The Dirichlet process (DP) is the workhorse of Bayesian nonparametric mixture modeling, providing a prior over an infinite number of clusters. However, the standard DP produces a single random measure — it cannot model situations where the mixing distribution changes with a covariate, across time, or over space. The dependent Dirichlet process (DDP) family addresses this limitation by constructing collections of random measures {Gₓ : x ∈ X} that are marginally Dirichlet processes but exhibit dependence across the index set X.
Motivation and Core Idea
Consider modeling disease subtypes across different hospitals. A standard DP mixture would assume the same cluster structure everywhere. But subtype prevalence varies geographically. A DDP allows each hospital's mixture to have its own weights and possibly its own atom locations, while sharing statistical strength: hospitals in similar regions will have similar mixture distributions.

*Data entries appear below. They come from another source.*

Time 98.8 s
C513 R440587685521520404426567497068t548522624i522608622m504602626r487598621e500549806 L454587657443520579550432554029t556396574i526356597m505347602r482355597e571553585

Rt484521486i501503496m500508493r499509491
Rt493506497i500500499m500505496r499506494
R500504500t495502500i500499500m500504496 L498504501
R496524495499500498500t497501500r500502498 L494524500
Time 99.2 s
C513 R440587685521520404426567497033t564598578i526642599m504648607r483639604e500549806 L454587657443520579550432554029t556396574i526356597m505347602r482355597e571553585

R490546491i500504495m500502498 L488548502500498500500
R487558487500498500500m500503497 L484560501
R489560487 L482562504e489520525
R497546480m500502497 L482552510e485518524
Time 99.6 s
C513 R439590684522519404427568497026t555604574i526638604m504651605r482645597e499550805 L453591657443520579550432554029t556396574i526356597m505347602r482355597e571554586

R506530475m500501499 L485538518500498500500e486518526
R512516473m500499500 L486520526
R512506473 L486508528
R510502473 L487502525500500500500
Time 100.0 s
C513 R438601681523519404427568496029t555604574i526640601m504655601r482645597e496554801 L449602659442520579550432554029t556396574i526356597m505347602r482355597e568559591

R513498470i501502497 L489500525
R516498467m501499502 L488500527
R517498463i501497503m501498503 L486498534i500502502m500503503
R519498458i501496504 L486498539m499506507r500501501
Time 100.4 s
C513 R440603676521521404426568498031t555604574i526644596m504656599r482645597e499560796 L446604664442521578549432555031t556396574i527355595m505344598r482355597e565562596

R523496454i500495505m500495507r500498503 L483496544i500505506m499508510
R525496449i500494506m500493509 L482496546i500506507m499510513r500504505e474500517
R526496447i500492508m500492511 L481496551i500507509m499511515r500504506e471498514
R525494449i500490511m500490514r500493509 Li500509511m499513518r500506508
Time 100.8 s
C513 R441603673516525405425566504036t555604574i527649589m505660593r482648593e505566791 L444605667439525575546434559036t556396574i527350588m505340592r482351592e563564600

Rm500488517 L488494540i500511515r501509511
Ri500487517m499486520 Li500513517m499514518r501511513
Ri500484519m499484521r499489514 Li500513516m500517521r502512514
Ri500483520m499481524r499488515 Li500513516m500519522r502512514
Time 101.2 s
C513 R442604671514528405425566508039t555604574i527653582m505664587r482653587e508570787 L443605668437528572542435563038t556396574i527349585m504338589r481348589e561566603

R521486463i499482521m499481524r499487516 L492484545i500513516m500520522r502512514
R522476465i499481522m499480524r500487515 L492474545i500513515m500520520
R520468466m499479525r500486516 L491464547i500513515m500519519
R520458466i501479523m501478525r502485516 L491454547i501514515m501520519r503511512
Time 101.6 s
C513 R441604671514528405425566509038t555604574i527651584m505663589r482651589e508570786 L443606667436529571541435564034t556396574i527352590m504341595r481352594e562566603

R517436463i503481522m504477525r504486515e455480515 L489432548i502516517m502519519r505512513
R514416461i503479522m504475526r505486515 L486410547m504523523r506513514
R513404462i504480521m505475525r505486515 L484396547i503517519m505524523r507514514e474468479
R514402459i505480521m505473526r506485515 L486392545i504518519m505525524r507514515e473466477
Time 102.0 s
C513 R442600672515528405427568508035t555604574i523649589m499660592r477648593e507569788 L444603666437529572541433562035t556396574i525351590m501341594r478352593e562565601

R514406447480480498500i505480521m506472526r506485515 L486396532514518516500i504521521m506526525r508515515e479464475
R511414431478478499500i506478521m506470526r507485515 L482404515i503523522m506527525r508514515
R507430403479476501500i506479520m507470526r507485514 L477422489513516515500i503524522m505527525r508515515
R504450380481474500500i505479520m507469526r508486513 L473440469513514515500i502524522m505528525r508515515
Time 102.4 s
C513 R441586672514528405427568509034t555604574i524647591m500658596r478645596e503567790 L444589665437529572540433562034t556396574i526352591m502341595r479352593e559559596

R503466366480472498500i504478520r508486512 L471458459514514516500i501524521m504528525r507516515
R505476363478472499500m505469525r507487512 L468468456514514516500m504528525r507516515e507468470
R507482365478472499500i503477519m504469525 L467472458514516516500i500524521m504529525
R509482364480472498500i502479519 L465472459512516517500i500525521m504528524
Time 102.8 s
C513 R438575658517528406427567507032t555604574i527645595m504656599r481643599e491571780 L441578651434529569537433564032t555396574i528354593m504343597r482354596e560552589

Single-weights DDP Gₓ = Σₖ₌₁^∞ wₖ · δ_{θₖ(x)} (weights shared, atoms vary)
Single-atoms DDP Gₓ = Σₖ₌₁^∞ wₖ(x) · δ_{θₖ} (atoms shared, weights vary)
In the most general formulation, both the stick-breaking weights wₖ(x) and the atom locations θₖ(x) depend on the covariate x. In practice, restricted versions are common: in the single-atoms (or common-atoms) model, the atoms are shared across all covariate values and only the weights vary, which ensures that groups share the same cluster identities but differ in prevalence.
Steven MacEachern introduces the general framework of dependent Dirichlet processes, providing the first systematic treatment of covariate-dependent nonparametric priors.
De Iorio, Müller, Rosner, and MacEachern develop the ANOVA-DDP and linear DDP models, enabling practical regression with nonparametric error distributions that vary by group.
Griffin and Steel introduce order-based dependent stick-breaking processes, providing flexible covariate dependence through transformations of a common set of random variables.
The kernel stick-breaking process (Dunson and Park, 2008) and the probit stick-breaking process (Rodriguez and Dunson, 2011) further expand the DDP toolkit, offering different trade-offs between flexibility and computational tractability.
Key Constructions
Kernel Stick-Breaking Process
The kernel stick-breaking process (KSBP) modifies the standard stick-breaking representation by making the stick lengths depend on x through kernel functions. Specifically, each Vₖ(x) = Φ(αₖ · Kₕ(x, ξₖ)) where Kₕ is a kernel centered at location ξₖ, αₖ controls the stick length, and Φ is the standard normal CDF. This produces smooth spatial variation in the mixture weights while preserving the marginal DP-like structure.
Probit Stick-Breaking Process
The probit stick-breaking process uses latent Gaussian processes: Vₖ(x) = Φ(ψₖ(x)) where each ψₖ is drawn from a GP. This yields smooth, infinitely differentiable dependence of the mixture weights on covariates, with the GP covariance function controlling the length-scale and smoothness of variation.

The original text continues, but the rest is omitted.